Coronel bolsonarista que negava gravidade do coronavírus quase morre de covid e avisa: “O vírus é mortal”

Atualizado em 23 de setembro de 2020 às 21:05
O coronel, nos tempos em que demonstrava arrogância, e agora, no leito hospitalar

Por Joaquim de Carvalho

O coronel da reserva Carlos Alves, que ganhou notoriedade ao ameaçar a ministra Rosa Weber, presidente do TSE nas eleições de 2018, e mais recentemente por divulgar vídeos que colocam em dúvida a pandemia, andou sumido da rede social. Hoje, ele reapareceu, depois de 24 dias sem postar nada no YouTube, onde tem mais de 90 mil inscritos. E revelou que quase morreu por conta do coronavírus.
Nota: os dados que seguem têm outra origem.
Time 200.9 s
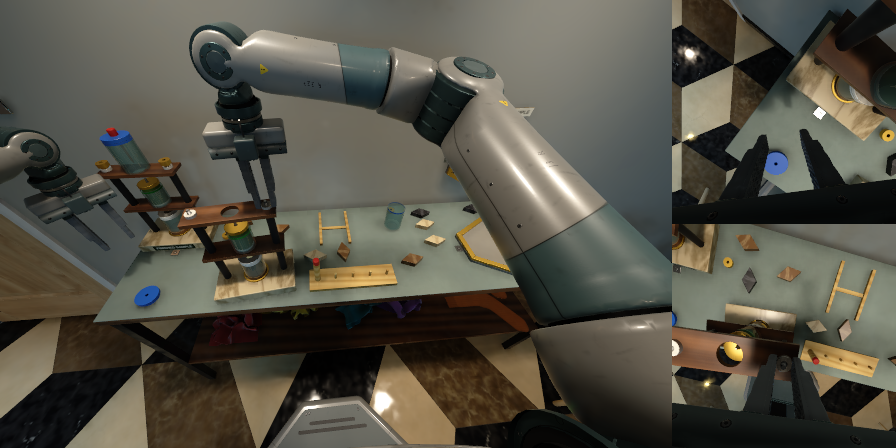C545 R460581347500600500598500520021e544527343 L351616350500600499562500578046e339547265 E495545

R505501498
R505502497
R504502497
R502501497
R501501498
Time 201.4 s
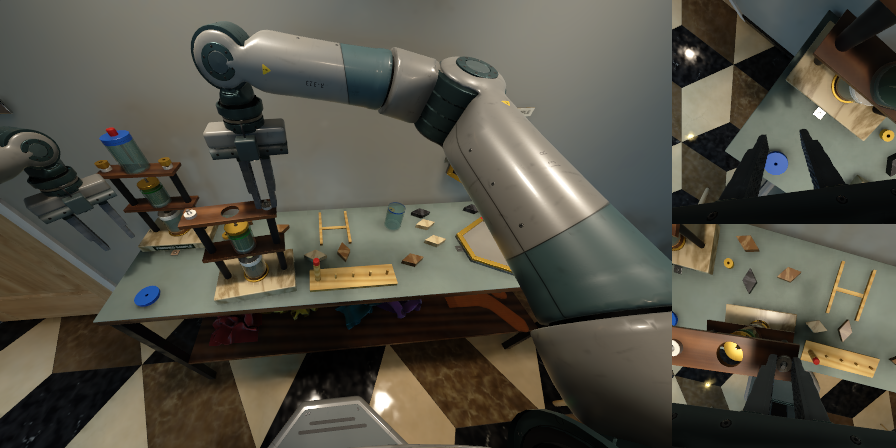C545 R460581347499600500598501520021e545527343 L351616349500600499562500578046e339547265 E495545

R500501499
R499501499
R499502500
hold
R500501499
Carlos Alves também ameaçou o STF e, por medida cautelar, é proibido de se aproximar da corte em Brasília.

No vídeo de hoje, o homem que demonstrou arrogância quase chora, ao falar do que sofreu por causa do coronavírus, que não considerava grave como os cientistas diziam.

Segundo seu relato, no dia 12 de setembro, ele teve parada cardíaca durante cinco minutos, o cérebro deixou de receber oxigênio, e ele desmaiou.

A mulher fez massagem cardíaca enquanto ele defecava e urinava. “Como acontece com todas as pessoas que morrem”, afirmou.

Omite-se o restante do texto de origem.